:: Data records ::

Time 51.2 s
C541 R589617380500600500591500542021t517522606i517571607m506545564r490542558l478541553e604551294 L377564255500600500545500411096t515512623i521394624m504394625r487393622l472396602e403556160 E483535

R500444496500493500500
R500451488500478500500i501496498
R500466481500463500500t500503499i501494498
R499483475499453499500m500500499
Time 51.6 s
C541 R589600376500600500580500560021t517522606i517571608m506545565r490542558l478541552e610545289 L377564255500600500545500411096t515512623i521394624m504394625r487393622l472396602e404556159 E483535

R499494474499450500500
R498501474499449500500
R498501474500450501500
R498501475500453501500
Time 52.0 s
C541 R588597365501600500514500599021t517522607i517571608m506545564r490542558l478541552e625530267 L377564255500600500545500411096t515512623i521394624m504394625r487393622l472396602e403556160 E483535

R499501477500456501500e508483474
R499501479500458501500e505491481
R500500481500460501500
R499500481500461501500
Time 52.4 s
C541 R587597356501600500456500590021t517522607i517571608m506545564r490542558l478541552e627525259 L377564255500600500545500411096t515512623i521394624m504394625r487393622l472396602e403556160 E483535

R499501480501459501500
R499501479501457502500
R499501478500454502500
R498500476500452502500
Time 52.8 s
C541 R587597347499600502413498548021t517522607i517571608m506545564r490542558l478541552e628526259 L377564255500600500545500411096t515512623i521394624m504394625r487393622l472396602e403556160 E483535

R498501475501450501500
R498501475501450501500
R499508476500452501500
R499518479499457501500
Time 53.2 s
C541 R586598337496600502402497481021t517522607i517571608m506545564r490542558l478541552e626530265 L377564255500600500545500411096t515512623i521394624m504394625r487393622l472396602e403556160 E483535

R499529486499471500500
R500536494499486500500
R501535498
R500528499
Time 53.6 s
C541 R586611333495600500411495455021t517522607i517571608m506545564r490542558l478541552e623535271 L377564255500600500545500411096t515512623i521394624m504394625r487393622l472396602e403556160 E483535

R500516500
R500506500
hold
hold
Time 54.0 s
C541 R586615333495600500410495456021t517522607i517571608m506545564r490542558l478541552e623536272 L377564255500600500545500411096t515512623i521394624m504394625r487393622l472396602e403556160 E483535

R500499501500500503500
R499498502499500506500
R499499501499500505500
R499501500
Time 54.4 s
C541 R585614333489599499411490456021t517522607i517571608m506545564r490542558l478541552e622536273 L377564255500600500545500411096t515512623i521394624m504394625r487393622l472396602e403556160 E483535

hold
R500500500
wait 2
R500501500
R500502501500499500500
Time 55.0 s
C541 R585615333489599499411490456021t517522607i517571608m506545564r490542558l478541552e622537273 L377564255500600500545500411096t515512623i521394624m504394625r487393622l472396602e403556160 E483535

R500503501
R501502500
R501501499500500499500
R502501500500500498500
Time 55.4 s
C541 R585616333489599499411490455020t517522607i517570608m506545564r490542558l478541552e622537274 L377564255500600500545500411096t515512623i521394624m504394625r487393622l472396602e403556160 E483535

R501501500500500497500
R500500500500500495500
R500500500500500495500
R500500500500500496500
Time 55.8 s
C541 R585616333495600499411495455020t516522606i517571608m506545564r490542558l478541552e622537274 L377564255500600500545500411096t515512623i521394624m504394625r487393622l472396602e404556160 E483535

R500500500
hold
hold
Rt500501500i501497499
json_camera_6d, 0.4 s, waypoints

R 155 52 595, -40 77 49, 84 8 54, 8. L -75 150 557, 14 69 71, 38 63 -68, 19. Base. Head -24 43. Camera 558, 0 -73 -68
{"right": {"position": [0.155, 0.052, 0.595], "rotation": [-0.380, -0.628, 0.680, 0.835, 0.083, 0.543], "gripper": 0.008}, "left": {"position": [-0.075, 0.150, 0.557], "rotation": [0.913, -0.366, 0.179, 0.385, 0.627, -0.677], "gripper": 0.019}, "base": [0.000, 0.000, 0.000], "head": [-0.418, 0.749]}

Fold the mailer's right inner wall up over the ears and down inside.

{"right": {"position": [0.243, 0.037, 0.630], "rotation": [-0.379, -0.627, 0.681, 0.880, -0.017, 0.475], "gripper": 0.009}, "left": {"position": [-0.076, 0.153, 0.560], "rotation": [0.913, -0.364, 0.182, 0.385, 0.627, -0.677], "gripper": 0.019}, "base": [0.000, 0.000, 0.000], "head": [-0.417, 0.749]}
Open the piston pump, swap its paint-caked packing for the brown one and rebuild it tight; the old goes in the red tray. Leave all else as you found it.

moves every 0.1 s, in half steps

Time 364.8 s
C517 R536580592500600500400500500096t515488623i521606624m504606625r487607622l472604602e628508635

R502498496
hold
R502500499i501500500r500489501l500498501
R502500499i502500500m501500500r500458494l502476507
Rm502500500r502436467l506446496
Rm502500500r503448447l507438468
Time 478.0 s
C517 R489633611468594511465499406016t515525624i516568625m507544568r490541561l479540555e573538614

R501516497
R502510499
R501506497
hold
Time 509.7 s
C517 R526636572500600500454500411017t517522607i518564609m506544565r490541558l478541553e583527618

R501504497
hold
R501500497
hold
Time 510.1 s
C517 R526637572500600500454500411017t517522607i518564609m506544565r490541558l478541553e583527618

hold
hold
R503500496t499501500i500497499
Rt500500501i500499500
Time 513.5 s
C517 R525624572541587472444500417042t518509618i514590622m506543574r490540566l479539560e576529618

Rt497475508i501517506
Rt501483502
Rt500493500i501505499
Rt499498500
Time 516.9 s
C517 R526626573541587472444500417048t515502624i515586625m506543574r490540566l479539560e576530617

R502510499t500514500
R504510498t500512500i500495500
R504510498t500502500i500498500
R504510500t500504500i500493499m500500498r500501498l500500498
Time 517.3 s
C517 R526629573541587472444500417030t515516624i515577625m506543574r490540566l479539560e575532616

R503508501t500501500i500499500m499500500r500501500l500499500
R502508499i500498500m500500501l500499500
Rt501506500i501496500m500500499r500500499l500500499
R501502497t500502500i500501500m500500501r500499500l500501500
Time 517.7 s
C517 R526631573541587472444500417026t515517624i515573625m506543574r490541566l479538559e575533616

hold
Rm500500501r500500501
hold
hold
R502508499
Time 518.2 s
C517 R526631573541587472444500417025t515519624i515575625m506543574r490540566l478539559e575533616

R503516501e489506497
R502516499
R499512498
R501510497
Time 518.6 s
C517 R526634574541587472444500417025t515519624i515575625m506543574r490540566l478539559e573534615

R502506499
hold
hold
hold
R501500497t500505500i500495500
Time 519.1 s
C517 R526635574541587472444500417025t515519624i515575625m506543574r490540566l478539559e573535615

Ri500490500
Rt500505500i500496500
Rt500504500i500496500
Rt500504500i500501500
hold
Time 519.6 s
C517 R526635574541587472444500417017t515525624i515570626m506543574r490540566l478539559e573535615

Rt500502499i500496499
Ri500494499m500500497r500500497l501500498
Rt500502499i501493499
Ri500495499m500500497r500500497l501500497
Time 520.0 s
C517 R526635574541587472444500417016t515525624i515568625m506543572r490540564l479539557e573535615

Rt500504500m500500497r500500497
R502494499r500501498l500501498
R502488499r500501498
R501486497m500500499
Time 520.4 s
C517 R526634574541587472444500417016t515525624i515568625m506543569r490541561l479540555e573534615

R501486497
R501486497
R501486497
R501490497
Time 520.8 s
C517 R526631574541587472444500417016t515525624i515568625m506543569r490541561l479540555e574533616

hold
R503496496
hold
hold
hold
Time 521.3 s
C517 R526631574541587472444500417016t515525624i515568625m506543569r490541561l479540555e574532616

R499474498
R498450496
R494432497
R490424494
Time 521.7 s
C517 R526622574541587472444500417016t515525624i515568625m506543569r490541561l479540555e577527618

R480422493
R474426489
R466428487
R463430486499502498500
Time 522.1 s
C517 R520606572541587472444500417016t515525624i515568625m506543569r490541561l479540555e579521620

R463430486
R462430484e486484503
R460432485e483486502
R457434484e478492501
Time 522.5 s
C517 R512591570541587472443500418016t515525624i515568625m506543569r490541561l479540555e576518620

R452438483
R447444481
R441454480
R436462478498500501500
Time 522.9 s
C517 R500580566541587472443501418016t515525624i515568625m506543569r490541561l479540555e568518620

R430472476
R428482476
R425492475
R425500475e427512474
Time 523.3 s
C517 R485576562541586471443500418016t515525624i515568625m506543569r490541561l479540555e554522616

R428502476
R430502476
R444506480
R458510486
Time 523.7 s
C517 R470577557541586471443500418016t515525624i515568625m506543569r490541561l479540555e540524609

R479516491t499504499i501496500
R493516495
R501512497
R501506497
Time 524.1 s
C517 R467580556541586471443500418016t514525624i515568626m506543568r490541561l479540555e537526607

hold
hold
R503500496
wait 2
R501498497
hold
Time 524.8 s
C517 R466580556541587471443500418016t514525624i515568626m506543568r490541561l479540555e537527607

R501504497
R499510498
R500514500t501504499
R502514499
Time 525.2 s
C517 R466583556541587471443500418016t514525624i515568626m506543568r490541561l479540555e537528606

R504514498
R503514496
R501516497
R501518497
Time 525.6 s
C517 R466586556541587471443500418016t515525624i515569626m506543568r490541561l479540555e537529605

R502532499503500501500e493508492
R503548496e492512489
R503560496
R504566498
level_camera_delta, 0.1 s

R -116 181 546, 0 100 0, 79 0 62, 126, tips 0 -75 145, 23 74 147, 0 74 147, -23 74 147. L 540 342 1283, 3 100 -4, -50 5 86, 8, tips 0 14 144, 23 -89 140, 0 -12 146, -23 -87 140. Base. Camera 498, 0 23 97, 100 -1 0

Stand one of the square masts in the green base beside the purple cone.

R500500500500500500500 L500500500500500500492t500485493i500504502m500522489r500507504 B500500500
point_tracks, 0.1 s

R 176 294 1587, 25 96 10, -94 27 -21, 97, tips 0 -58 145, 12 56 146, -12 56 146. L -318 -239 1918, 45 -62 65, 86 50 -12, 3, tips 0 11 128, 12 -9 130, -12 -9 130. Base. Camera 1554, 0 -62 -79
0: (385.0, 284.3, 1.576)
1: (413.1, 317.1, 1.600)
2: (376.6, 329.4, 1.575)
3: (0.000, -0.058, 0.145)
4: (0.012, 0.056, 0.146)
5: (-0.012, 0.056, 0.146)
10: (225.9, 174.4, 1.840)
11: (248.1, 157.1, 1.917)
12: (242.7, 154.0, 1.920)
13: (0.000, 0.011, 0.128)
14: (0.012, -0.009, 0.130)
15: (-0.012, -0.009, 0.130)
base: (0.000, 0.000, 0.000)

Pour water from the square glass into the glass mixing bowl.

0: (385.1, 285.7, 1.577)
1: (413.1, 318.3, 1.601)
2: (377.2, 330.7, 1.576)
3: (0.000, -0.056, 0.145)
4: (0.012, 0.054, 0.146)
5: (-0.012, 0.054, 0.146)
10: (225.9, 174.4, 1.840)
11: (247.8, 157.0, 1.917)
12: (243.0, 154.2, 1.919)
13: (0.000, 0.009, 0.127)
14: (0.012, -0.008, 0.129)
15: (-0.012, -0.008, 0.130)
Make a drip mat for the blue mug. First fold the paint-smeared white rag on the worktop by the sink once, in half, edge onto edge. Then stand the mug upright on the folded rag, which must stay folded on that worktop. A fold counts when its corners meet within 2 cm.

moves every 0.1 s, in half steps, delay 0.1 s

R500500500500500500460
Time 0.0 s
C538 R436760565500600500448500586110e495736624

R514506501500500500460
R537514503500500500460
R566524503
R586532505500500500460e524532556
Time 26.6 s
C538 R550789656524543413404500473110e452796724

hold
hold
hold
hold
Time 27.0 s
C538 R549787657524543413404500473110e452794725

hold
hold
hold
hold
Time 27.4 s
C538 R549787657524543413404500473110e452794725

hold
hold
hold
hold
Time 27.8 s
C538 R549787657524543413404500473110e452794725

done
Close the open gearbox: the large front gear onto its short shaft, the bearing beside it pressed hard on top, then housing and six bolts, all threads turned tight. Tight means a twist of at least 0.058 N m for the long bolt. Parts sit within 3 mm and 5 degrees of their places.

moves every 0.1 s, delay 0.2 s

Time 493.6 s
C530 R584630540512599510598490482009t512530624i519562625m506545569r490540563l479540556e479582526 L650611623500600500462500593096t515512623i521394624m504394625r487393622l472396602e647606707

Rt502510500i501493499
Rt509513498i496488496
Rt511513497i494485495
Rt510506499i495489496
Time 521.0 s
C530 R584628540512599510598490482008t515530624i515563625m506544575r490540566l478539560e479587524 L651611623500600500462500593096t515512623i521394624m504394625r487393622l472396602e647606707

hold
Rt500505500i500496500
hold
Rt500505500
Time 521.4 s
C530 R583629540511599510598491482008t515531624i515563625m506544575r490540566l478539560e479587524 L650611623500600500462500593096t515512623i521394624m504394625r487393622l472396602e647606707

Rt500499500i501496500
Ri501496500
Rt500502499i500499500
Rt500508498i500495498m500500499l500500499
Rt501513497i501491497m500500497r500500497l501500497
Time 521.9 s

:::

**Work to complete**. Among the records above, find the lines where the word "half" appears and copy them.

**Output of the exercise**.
moves every 0.1 s, in half steps
Make a drip mat for the blue mug. First fold the paint-smeared white rag on the worktop by the sink once, in half, edge onto edge. Then stand the mug upright on the folded rag, which must stay folded on that worktop. A fold counts when its corners meet within 2 cm.
moves every 0.1 s, in half steps, delay 0.1 s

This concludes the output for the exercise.